BBC Brasil -O sr. acha que a sociedade russa está dividida em duas: de um lado uma classe emergente que descobre o mundo ocidental e, de outro, populações das áreas rurais pobres e afastadas, que apoiam Putin?

Boris Akunin – A população rural representa uma pequena parte da sociedade russa hoje. Há dez anos, a classe média representava 10% da população. Hoje, segundo estatísticas, ela totaliza 30%. É como um relógio de areia. A parte que está embaixo vai aumentando a cada segundo. A classe média está crescendo e se tornando mais forte. Ela reside na capital, lugar onde se determina a política do país.

BBC Brasil - Putin disse que gostaria de encontrá-lo. O sr. pretende aceitar o convite?

Boris Akunin – Não levei isso a sério. Eu acho que é uma propaganda política. Não vejo por qual motivo ele aceitaria ouvir coisas desagradáveis da minha parte em frente às câmeras de TV.

BBC Brasil - O sr. sofreu ameaças, como ocorreu com jornalistas e personalidades da oposição? O fato de ser um dos escritores russos contemporâneos mais conhecidos no mundo pode ajudar ou torna as coisas mais difíceis para o sr. como figura importante da oposição?

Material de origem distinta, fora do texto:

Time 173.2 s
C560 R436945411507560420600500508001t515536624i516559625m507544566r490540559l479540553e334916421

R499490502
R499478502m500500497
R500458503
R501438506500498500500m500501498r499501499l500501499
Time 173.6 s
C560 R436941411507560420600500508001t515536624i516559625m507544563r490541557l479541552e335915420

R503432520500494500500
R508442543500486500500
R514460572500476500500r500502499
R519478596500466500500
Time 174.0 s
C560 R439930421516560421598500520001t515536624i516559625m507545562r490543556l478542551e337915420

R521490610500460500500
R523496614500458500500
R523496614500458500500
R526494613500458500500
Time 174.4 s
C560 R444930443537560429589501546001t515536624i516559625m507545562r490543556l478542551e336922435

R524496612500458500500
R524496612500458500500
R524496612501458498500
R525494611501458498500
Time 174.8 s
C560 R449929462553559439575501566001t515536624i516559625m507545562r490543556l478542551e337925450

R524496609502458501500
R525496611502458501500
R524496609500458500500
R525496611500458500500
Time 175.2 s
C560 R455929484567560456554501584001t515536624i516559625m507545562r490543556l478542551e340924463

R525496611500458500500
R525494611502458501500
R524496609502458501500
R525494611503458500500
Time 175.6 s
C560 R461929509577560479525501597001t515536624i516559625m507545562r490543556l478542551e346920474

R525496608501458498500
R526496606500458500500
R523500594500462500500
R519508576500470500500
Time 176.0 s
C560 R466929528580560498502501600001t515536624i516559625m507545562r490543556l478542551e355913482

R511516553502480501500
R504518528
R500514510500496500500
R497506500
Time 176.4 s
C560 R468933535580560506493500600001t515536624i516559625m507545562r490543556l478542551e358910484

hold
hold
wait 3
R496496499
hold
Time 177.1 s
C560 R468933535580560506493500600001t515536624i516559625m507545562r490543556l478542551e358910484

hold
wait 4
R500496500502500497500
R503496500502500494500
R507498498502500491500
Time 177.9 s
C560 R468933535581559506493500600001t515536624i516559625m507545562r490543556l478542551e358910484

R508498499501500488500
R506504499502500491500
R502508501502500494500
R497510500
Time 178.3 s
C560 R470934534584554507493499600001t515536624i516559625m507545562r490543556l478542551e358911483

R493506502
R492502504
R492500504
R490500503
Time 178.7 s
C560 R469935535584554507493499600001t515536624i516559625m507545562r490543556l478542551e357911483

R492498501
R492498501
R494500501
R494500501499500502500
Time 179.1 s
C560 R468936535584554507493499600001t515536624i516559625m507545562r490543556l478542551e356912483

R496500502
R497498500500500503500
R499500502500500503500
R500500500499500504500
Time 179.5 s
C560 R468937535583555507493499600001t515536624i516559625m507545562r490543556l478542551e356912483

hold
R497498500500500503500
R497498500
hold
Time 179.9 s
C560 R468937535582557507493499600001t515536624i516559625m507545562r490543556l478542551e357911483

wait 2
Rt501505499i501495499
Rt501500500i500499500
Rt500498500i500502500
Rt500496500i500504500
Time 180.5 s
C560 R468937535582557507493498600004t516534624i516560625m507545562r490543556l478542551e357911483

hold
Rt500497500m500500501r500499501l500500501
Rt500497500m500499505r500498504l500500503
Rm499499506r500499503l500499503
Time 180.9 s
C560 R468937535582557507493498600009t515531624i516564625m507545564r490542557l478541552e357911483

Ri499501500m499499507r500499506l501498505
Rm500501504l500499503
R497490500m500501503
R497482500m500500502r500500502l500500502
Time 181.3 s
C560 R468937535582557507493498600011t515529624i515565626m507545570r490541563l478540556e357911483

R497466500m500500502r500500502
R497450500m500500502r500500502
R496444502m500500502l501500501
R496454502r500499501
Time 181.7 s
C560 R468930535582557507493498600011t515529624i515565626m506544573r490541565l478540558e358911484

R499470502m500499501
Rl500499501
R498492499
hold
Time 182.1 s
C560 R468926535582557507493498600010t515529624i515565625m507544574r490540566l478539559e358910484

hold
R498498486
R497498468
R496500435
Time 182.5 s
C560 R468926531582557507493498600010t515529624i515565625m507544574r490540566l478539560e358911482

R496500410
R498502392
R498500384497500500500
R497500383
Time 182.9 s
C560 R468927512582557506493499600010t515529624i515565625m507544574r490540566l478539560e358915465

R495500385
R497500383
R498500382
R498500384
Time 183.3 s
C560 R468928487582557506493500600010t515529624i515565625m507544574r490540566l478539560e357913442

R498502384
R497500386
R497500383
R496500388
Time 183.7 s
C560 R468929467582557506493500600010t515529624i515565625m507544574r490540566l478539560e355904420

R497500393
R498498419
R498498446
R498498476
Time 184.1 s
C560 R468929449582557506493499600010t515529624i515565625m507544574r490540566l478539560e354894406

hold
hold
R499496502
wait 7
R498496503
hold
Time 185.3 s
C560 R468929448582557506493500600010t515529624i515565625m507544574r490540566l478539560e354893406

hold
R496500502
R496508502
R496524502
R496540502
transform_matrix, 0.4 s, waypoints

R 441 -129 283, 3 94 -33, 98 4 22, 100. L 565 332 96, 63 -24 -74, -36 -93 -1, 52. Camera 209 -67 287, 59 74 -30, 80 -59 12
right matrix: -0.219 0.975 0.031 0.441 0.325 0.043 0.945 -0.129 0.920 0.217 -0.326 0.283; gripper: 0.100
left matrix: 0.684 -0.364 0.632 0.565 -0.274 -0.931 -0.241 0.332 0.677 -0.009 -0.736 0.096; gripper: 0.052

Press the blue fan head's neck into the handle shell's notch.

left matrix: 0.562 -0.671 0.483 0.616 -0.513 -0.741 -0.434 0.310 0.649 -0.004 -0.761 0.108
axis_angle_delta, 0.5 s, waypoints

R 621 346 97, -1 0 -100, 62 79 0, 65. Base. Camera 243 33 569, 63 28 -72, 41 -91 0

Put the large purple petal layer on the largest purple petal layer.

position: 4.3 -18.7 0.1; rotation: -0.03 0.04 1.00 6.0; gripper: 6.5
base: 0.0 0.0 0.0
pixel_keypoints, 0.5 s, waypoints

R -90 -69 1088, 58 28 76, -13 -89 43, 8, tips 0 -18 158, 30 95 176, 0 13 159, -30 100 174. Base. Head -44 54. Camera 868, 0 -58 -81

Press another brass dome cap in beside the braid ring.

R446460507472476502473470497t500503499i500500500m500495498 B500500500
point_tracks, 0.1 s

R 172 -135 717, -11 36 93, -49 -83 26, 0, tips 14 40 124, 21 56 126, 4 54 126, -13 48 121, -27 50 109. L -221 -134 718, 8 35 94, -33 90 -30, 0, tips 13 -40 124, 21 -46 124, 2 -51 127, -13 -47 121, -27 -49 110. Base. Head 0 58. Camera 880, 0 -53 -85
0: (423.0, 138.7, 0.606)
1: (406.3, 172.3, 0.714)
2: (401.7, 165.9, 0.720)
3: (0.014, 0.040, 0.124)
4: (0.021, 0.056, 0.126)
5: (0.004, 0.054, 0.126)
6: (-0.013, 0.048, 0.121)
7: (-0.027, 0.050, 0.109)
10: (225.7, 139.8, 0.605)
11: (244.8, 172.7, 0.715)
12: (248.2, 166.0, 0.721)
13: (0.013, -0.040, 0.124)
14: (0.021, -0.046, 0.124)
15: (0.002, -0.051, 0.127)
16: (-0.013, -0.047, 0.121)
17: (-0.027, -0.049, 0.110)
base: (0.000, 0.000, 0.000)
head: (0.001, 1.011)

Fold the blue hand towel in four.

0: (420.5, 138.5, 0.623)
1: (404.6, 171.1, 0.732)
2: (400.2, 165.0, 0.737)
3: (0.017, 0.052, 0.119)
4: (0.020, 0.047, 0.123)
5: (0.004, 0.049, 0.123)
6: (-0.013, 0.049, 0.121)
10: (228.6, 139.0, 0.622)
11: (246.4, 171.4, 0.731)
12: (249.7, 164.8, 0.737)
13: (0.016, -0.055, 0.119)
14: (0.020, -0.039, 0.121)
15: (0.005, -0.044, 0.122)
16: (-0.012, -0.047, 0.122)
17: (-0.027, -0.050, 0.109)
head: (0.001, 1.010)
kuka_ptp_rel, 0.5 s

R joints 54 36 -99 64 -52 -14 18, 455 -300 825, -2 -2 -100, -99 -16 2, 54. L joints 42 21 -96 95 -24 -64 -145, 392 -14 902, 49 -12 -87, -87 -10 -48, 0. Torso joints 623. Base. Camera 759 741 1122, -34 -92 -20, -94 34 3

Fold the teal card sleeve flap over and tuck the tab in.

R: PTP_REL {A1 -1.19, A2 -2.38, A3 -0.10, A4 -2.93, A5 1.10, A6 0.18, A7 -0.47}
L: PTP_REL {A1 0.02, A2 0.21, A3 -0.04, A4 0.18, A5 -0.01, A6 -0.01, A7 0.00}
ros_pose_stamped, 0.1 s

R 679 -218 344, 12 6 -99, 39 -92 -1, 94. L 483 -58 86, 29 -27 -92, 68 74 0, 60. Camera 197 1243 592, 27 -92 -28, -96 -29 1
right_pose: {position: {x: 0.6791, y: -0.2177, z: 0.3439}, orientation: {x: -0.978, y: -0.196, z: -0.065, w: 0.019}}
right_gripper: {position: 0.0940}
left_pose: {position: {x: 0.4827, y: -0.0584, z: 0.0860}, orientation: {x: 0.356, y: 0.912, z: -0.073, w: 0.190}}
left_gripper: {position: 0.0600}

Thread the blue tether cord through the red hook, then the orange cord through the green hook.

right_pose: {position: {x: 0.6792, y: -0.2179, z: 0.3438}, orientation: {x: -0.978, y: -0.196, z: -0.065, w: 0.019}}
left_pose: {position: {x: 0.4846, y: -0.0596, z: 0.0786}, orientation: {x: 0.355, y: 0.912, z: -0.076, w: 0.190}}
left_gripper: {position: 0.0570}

Boris Akunin – Eu não sei. Eu acho que ajuda. No momento, não é importante para nós o que o resto do mundo pensa em relação ao que ocorre na Rússia. Nós não estamos procurando apoio, embora ele seja benvindo. Se fracassarmos em construir uma sociedade democrática na Rússia, a responsabilidade será nossa. O problema é nosso, somos nós que temos de resolvê-lo.

BBC Brasil - Os livros da série Fandórin são histórias de detetives, mas o que atrai muitos leitores, sobretudo internacionais, é o fundo histórico. Como o sr. compararia a Rússia na qual vive o personagem – com os conflitos do período czarista – com a Rússia do período Putin?

Boris Akunin – Há incontestavelmente nas minhas obras alusões a Rússia atual. No entanto, eu descrevo às vezes situações que não poderiam ter existido na época retratada nos livros. Os leitores podem adivinhar que são anacronismos voluntários. Mesmo que as diferenças entre a Rússia atual e a do final do século 19 sejam importantes, há também semelhanças significativas. As duas épocas são caracterizadas por regimes políticos autoritários, mas que não são totalitários. O que significa que meus personagens, como os russos de hoje, têm sempre a livre escolha de agir de uma maneira moral ou imoral. O Fandórin preferiu deixar o serviço público e foi trabalhar como detetive. Tenho amigos que estavam na Academia russa de Ciências e que fizeram o mesmo (deixar o serviço pública por razões morais).

BBC Brasil - Erast Fandórin é um personagem com grande senso moral. Alguém como ele poderia existir na Rússia de hoje e trabalhar nos serviços de segurança?

Boris Akunin – Tenho certeza de que seria impossível o Fandórin trabalhar hoje nos serviços secretos ou na polícia. Mas eu acho que ele pode ser um exemplo para muitos russos e fico orgulhoso com isso. Um padre me contou que um jovem parou de roubar após ter lido meus livros.

BBC Brasil - Cinco de seus livros foram publicados no Brasil. O sr. já foi convidado para participar da Flip - Festa Literária Internacional de Paraty?

Boris Akunin -Nunca fui ao Brasil. É muito longe. Trabalho o tempo todo. Não teria vindo à França apenas para participar deste Salão do Livro. Não faço coisas desse tipo. Viajo sempre à França para escrever. Tenho um apartamento em Paris. Não conheço muita coisa sobre o Brasil, mas em um dos meus livros o Fandórin investiga um caso ligado à côrte de D. Pedro 2º.

BBC Brasil - Por que as adaptações cinematográficas dos livros da série Fandórin nunca foram exibidas na Europa ou nos EUA? Isso está ligado a algum tipo de boicote?

Boris Akunin - A produção cinematográfica russa não é boa, o nível não é elevado. Mas a principal razão é que nos últimos dez anos eu tinha um contrato com a companhia do cineasta Paul Verhoeven (dos filmes Robocop e Instinto Selvagem) que proibia que longas filmados na Rússia fossem exibidos no exterior. Mas esse contrato acabou neste ano. Talvez agora isso possa ser solucionado.